В зале горели люстры, Олег Леонидович стоял в костюме возле рояля и о чем-то беседовал с братом. Валера деликатно кивнул им и остановился возле подоконника в стороне, чтобы не мешать.
– Валерий, вы что-то хотели? – откликнулся дирижер, спускаясь со сцены.
– Мне нужно поговорить с вами. – Ободзинский глянул на Игоря. Лундстрем младший понятливо кивнул, подхватил пальто с первого ряда и, пожав руку обоим, скрылся за дверью. Дождь тоскливо постукивал по стеклам.
– Я вас слушаю.
– Олег Леонидович… Мне нужно уйти из оркестра, – выпалил Валера. – Павел Леонидов предложил мне работу солистом. Простите меня.
Лундстрем молчал.
– Я всегда хотел большего, – продолжал Валера и, словно устыдившись собственных побуждений, торопливо заговорил: – Я же не джазмен! Вы без меня прекрасно справляетесь. Да и не люблю я, оказывается, джаз. То есть люблю, конечно, но совсем не так, как вы. Для меня джаз символ: пацанская смелость, первые джинсы, свобода. А в душе я лирик! Парень со своей жизнью, своими мечтами, надеждами. Не коллективными, понимаете? Не героическими, а обыкновенными…
– А вы уверены, что готовы? Не слишком ли резкий старт? – без тени недовольства спросил дирижер.
– Кто не рискует, тот вечность жалеет об утраченных возможностях. Падать – так с большого коня, – пришли на ум слова импресарио.
– С большого коня и падать больнее. Не знаю, поймете ли… – Олег Леонидович помрачнел, будто засомневался, стоит ли продолжать. – Вы амбициозны, молоды, полны надежд. Безусловно талантливы. Однако быстрый успех может сломать. Сломать и вас, и ваше будущее. Любая слава – это зависть, интриги, травля. А внезапная слава – все то же самое, но втрое сильнее. Тише едешь… Однако амбиций в молодости у меня было не меньше вашего. Возможно, оттого и провел столько лет в Казани.
– Сейчас времена не те…
– Думаете? – Вдохнул дирижер. – Оттепель кончается. К тому же Леонид Ильич уже не первый секретарь.

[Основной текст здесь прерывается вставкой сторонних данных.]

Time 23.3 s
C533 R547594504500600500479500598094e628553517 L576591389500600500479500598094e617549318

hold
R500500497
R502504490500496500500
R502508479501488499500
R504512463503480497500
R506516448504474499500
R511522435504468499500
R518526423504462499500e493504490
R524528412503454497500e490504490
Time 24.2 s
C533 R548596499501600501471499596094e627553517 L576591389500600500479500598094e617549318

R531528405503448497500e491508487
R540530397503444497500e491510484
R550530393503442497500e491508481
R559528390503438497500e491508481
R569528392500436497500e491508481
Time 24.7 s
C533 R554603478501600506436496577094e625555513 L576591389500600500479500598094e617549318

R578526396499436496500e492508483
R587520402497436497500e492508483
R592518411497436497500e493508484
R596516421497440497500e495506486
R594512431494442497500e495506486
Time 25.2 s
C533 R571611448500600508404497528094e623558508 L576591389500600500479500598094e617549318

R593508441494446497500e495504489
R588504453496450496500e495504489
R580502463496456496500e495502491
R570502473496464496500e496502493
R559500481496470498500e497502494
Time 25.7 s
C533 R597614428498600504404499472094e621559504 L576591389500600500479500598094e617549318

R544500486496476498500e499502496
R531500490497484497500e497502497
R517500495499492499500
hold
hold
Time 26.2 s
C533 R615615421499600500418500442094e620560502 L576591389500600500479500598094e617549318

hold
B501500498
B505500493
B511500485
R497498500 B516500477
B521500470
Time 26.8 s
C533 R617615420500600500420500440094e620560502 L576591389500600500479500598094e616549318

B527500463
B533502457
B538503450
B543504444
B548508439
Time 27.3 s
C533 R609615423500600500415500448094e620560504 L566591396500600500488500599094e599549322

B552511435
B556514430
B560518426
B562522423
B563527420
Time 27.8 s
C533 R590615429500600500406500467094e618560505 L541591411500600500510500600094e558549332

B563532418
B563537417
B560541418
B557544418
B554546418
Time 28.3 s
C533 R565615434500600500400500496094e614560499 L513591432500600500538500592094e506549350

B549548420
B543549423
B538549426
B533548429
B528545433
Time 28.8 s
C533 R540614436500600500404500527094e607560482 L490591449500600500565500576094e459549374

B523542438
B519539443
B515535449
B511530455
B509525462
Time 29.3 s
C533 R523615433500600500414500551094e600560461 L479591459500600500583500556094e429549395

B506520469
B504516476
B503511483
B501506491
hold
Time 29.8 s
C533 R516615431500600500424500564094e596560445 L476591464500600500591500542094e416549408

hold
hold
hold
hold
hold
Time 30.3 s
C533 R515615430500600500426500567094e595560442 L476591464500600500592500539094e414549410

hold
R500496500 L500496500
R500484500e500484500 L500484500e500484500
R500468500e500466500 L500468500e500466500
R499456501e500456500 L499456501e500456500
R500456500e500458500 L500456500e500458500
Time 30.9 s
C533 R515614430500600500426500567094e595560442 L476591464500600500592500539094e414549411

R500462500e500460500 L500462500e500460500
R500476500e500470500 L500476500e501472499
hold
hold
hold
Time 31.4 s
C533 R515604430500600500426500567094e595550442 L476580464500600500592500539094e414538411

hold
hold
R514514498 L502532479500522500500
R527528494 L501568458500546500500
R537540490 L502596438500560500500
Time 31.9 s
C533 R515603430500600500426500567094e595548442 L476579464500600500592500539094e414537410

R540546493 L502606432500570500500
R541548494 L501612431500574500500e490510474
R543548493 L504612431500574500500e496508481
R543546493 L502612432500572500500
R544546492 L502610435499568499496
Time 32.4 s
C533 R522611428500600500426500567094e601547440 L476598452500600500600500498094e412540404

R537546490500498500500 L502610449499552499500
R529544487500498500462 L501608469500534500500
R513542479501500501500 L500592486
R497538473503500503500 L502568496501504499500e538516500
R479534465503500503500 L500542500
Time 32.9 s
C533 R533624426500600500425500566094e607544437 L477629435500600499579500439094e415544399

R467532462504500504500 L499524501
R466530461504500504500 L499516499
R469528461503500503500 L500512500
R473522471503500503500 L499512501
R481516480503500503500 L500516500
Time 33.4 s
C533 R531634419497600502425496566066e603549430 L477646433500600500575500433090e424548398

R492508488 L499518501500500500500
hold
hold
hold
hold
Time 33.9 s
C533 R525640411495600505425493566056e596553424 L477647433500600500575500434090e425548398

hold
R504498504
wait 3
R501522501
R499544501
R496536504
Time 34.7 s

Валера вспомнил кухонные пересуды: Хрущева отстранили вовсе не по состоянию здоровья, а за волюнтаризм. Однако не задумывался, что лозунги о возвращении к «ленинским принципам коллективного руководства» относятся к нему лично. Напротив, радовался, что скоро в каждой советской семье будут холодильник, телевизор, стиральная машина и радиоприемник, как и обещала реформа Косыгина.
Валера перевел взгляд в окно. С улицы дохнула темнота, и Ободзинский не увидел ничего, кроме собственного отражения.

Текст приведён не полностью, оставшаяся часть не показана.